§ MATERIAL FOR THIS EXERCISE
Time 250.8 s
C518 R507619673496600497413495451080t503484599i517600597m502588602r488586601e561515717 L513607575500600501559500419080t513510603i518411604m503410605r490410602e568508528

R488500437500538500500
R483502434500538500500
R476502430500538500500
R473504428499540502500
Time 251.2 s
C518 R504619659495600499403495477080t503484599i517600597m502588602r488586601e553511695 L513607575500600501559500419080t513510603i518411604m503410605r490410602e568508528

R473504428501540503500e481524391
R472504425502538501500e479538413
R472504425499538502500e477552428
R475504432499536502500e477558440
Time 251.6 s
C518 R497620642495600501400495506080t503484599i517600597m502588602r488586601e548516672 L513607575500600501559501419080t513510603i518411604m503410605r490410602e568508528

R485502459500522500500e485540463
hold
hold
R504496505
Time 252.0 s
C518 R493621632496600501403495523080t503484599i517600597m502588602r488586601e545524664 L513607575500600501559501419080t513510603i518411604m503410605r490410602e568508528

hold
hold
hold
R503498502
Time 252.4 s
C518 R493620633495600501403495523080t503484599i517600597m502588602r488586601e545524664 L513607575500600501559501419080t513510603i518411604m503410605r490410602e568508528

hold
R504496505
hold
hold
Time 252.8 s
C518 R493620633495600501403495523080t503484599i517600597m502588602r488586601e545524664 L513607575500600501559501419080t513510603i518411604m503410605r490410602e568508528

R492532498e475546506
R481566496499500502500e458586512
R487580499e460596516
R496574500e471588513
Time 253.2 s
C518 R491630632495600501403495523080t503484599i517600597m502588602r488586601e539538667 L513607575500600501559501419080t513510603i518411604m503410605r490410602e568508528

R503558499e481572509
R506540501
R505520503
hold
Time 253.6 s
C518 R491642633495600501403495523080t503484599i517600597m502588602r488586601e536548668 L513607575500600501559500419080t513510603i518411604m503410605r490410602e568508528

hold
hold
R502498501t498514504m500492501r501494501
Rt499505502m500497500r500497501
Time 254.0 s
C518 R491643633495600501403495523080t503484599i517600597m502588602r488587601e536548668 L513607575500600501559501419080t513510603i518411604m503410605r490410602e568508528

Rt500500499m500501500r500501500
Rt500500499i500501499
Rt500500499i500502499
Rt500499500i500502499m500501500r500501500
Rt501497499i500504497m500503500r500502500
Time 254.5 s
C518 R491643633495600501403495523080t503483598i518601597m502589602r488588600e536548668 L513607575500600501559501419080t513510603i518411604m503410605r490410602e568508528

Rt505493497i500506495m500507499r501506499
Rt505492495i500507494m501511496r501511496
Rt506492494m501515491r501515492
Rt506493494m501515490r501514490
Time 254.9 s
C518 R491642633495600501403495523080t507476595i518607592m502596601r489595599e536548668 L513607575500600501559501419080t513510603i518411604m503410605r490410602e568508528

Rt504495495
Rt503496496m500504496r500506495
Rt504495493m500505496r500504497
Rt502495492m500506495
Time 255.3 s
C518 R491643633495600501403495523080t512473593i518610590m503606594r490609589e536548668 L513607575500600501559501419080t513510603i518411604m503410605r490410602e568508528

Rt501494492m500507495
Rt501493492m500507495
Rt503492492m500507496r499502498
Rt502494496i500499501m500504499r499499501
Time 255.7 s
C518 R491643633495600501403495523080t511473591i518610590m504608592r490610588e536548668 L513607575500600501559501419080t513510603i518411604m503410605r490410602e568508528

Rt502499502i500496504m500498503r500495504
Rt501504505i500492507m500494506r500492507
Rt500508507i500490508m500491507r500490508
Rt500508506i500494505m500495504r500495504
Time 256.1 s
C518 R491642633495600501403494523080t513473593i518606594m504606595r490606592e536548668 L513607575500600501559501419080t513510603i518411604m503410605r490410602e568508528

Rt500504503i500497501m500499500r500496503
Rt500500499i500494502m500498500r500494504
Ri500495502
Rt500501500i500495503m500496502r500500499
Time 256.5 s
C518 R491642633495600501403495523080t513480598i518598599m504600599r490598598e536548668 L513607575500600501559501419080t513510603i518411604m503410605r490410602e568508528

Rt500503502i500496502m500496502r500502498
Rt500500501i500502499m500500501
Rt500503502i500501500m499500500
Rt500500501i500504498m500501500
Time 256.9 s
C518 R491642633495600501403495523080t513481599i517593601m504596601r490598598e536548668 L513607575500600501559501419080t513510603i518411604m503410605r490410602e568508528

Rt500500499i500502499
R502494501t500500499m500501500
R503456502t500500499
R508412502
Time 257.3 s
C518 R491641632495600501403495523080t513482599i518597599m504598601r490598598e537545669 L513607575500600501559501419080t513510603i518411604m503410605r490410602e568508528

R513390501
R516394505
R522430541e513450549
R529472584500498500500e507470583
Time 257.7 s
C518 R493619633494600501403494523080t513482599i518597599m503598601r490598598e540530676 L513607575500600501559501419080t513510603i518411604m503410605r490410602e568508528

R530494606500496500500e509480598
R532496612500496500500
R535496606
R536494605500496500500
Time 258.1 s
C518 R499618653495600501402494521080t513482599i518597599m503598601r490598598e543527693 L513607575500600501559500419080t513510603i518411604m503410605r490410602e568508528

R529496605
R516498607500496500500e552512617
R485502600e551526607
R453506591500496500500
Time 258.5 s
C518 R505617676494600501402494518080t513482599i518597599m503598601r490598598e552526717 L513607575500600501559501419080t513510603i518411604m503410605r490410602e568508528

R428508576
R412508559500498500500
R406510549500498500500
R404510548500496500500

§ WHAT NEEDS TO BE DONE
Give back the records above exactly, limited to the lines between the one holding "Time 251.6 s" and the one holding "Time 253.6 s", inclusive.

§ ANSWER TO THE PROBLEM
Time 251.6 s
C518 R497620642495600501400495506080t503484599i517600597m502588602r488586601e548516672 L513607575500600501559501419080t513510603i518411604m503410605r490410602e568508528

R485502459500522500500e485540463
hold
hold
R504496505
Time 252.0 s
C518 R493621632496600501403495523080t503484599i517600597m502588602r488586601e545524664 L513607575500600501559501419080t513510603i518411604m503410605r490410602e568508528

hold
hold
hold
R503498502
Time 252.4 s
C518 R493620633495600501403495523080t503484599i517600597m502588602r488586601e545524664 L513607575500600501559501419080t513510603i518411604m503410605r490410602e568508528

hold
R504496505
hold
hold
Time 252.8 s
C518 R493620633495600501403495523080t503484599i517600597m502588602r488586601e545524664 L513607575500600501559501419080t513510603i518411604m503410605r490410602e568508528

R492532498e475546506
R481566496499500502500e458586512
R487580499e460596516
R496574500e471588513
Time 253.2 s
C518 R491630632495600501403495523080t503484599i517600597m502588602r488586601e539538667 L513607575500600501559501419080t513510603i518411604m503410605r490410602e568508528

R503558499e481572509
R506540501
R505520503
hold
Time 253.6 s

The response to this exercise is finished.